A corrupt judge does not carefully search for the truth.
  [Lat., Male verum examinat omnis
    Corruptus judex.]
      - Horace (Quintus Horatius Flaccus), Satires
         (II, 2, 8)

Those that have done nothing in life, are not qualified to judge of those that have done little.
      - Samuel Johnson (a/k/a Dr. Johnson) ("The Great Cham of Literature")

So wise, so grave, of so perplex'd a tongue,
  And loud withal, that would not wag, not scarce
    Lie still without a fee.
      - Ben Jonson, Volpone (act I, sc. 1)

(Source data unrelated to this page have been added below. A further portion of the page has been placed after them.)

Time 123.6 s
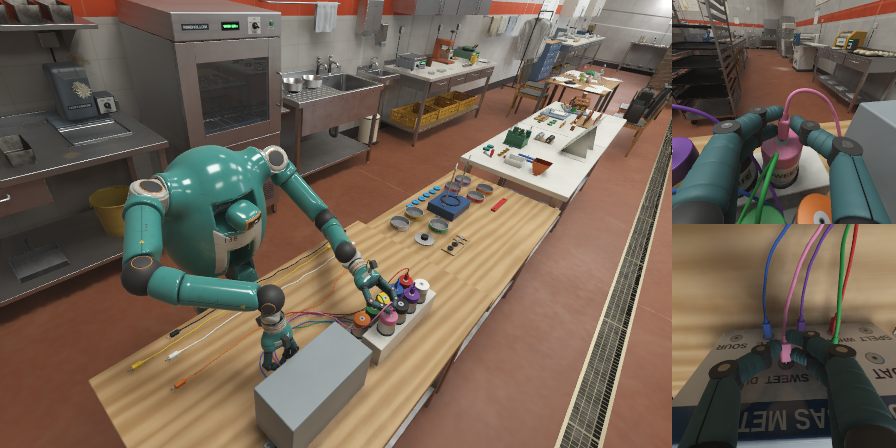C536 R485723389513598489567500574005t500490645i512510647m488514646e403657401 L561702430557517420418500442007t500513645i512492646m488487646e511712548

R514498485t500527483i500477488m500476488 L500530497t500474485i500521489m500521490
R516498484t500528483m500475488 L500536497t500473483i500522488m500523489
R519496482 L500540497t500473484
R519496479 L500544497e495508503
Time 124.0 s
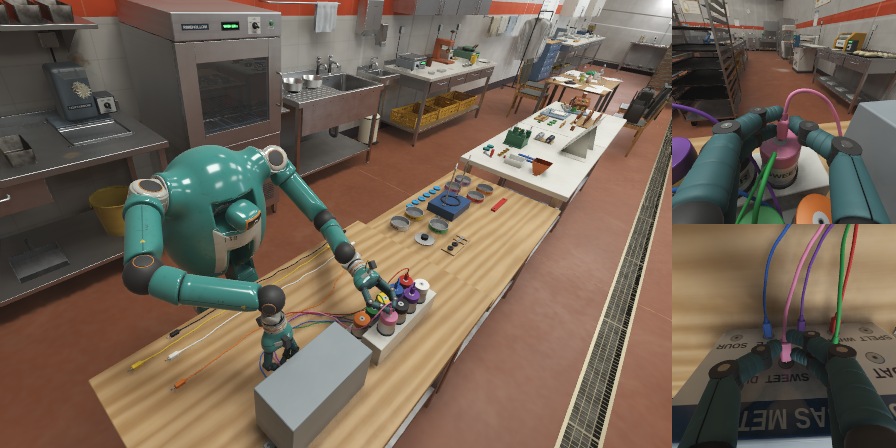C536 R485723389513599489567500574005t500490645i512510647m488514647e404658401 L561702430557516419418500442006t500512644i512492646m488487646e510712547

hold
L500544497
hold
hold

Judge not, lest ye be judged judgmental.
      - Florence King

A judge's duty is to grant justice, but his practice is to delay it: even those judges who know their duty adhere to the general practice.
  [Fr., Le devoir des juges est de rendre justice, leur metier est de la differer; quelques uns savent leur devoir, et font leur metier.]
      - Jean de la Bruyere, Les Caracteres

Half as sober as a judge.
      - Charles Lamb (used pseudonym Elia),
        Letter to Mr. and Mrs. Maxon

I'm not final because I'm right, I'm right because I'm final.
      - Judge Mills Lane

If judges would make their decisions just, they should behold neither plaintiff, defendant, nor pleader, but only the cause itself.
      - Brockholst Livingston

There should be many judges, for few will always do the will of few.
  [It., Bisogna che i giudici siano assai, perche pochi sempre fanno a modo de' pochi.]
      - Niccolo Machiavelli (Macchiavelli),
        Dei Discorsi (I, 7)

The acme of judicial distinction means the ability to look a lawyer straight in the eyes for two hours and not to hear a damned word he says.
      - John C. Marshall

My suit has nothing to do with the assault, or battery, or poisoning, but is about three goats, which, I complain, have been stolen by my neighbor. This the judge desires to have proved to him; but you, with swelling words and extravagant gestures, dilate on the Battle of Cannae, the Mithridatic war, and the perjuries of the insensate Carthaginians, the Syllae, the Marii, and the Mucii. It is time, Postumus, to say something about my three goats.
      - Martial (Marcus Valerius Martialis),
        Epigrams (bk. VI, ep. 19)

I pleaded your cause, Sextus, having agreed to do so for two thousand sesterces. How is it that you have sent me only a thousand? "You said nothing," you tell me; "and this cause was lost through you." You ought to give me so much the more, Sextus, as I had to blush for you.